In this editorial, author specifically focuses upon metabolic dysfunction-associated steatotic liver disease (MASLD) and alcohol-associated liver diseases (ALD) in the current era. This editorial article is inspired by the observational study by Harris et al in the recent issue. Alcohol and metabolic dysfunction cause steatotic changes in the hepatic parenchyma. The ALD and MASLD are major cause of chronic liver disease. Liver cirrhosis (LC) is a result of chronic liver inflammation with many causes (e.g., viral hepatitis, drug, alcohol and metabolic disorder). Metabolic dysfunction-associated steatohepatitis and alcohol-associated hepatitis can lead to liver fibrosis and LC. LC leads to hepatic dysfunction and can progress to eventual liver failure and death. Though chronic viral hepatitis is considered a main cause of LC for a long time, other etiologies (i.e., ALD, MASLD) has significantly increased in the current era. From the viewpoint of carcinogenesis, LC frequently causes hepatocellular carcinoma (HCC), and HCC is the most common type of primary liver cancer worldwide. As regards major causes of HCC, chronic viral hepatitis is gradually outweighed by ALD and MASLD. Note that patients coexisting with ALD and metabolic dysfunction-associated steatohepatitis show higher occurrence of HCC. Impact of ALD and MASLD upon the development of chronic liver disease, liver fibrosis, LC, and HCC is drastically increased in the current era. Establishments of diagnostic and therapeutic strategies to overcome these hepatic disorders are still required.

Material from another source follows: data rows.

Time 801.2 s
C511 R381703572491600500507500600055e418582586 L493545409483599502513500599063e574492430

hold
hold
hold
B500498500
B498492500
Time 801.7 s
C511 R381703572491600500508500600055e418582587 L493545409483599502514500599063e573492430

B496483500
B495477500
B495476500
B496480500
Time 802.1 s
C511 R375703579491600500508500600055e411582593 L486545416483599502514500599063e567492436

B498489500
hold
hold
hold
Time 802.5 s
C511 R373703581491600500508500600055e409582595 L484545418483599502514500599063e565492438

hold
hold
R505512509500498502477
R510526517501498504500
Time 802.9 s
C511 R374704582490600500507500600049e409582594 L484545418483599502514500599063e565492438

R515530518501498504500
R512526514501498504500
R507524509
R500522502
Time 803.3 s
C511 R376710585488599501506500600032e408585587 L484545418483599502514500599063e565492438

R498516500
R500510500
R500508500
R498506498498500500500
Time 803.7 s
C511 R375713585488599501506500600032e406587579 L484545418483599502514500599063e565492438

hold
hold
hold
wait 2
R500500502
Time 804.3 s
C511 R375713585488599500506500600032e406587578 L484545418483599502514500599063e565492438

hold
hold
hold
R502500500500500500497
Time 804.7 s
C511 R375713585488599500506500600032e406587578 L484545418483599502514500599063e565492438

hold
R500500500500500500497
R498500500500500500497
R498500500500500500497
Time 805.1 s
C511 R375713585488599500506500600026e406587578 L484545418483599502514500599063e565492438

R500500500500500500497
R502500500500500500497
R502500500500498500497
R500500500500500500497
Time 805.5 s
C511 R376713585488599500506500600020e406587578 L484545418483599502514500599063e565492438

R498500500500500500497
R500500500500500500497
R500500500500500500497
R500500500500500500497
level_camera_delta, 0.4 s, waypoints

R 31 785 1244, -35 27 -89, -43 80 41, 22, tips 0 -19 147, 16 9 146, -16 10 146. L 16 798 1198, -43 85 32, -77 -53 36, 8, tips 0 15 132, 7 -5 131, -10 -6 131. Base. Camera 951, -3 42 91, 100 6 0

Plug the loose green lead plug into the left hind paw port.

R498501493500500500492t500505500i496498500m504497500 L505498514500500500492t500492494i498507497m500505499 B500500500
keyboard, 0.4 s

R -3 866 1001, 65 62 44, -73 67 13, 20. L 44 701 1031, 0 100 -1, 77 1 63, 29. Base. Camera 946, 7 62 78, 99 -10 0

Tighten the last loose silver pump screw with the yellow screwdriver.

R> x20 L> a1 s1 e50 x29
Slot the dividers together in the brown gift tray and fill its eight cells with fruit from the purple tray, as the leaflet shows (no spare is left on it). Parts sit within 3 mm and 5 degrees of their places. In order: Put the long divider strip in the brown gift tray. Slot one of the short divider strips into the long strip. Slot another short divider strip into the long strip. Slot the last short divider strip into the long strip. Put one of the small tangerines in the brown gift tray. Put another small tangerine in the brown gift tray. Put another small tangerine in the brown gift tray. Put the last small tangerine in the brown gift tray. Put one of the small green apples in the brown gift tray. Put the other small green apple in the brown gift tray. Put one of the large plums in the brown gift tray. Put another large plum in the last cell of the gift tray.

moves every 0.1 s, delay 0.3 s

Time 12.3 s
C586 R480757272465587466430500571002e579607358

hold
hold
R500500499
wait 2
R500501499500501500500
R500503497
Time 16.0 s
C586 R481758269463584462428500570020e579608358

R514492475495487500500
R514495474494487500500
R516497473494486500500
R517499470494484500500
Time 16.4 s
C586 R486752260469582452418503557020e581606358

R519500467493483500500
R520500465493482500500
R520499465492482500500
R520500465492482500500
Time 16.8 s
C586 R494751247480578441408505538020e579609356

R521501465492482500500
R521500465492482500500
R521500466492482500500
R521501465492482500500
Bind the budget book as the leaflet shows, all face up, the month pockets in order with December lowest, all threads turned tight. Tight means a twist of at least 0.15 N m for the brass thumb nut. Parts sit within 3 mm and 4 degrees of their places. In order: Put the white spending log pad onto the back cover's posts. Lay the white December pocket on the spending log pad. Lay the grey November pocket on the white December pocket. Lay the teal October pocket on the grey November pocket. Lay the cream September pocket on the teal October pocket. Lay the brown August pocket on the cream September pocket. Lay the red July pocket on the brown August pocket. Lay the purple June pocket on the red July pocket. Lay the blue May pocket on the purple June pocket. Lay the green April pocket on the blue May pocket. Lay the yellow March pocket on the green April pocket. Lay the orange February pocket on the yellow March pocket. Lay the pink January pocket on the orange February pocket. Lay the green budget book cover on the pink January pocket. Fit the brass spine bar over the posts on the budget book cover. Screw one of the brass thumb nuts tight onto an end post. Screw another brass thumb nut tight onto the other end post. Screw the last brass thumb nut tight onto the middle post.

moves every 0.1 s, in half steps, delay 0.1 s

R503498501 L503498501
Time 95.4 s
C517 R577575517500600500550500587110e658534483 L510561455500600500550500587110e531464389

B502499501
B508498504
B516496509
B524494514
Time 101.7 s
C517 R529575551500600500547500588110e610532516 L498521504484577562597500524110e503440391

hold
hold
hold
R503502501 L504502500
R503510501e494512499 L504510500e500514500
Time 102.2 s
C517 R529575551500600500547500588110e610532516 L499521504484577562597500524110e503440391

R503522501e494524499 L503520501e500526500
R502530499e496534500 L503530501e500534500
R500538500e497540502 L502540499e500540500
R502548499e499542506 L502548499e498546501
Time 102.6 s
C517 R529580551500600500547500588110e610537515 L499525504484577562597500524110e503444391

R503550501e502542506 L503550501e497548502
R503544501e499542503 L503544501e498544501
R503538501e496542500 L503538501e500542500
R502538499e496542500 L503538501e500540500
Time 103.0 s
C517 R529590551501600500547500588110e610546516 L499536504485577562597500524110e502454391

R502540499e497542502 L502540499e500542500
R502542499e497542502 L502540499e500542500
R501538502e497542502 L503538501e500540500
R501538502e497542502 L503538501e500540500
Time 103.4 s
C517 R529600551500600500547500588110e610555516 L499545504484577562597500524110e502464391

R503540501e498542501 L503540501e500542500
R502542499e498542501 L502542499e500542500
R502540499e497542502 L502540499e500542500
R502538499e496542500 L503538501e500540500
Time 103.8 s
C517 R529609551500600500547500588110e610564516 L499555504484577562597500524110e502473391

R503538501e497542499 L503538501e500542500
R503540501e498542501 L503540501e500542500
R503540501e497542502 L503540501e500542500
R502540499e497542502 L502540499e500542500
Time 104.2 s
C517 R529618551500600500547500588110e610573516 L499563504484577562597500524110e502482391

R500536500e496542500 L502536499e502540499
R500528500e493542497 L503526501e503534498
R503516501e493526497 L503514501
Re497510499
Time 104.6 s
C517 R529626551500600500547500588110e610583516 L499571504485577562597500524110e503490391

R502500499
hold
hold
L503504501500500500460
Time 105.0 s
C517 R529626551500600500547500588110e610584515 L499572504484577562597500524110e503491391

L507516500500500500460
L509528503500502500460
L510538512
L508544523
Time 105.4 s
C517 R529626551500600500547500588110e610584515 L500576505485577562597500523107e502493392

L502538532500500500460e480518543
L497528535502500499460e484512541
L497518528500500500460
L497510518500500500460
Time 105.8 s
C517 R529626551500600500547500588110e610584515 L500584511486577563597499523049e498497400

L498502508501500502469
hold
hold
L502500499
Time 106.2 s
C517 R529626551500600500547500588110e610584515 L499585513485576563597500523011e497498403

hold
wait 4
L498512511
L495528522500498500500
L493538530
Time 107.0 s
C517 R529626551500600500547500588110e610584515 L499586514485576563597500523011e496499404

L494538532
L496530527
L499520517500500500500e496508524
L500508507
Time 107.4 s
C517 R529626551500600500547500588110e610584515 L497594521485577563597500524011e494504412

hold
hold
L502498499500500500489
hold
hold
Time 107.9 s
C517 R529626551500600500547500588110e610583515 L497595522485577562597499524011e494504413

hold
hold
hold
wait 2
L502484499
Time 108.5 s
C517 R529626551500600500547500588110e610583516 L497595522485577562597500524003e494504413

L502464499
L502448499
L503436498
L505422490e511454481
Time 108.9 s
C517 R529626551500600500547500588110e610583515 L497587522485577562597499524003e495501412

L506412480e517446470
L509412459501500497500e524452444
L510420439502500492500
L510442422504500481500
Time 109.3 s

Keywords: Alcohol-associated hepatitis; Alcohol-associated liver diseases; Cirrhosis; Hepatocellular carcinoma; Metabolic dysfunction-associated steatohepatitis; Metabolic dysfunction-associated steatotic liver disease

Core Tip: Alcohol and metabolic dysfunction cause steatotic changes in the hepatic parenchyma, and metabolic dysfunction-associated steatotic liver disease (MASLD) and alcohol-associated liver diseases (ALD) are currently recognized as main steatotic liver disease. The ALD and MASLD result in chronic liver disease, liver fibrosis and subsequent cirrhosis. Patients accompanied with ALD and/or MASLD are currently increasing worldwide, and therefore, this editorial focuses an impact of ALD and MASLD upon hepatic disorder and carcinogenesis. From the viewpoint of carcinogenesis (i.e., hepatocellular carcinoma), chronic viral hepatitis is gradually outweighed by ALD and MASLD. Also, this editorial article mentions differences in gender and geographical region, and touches upon clinical implication for these important liver diseases.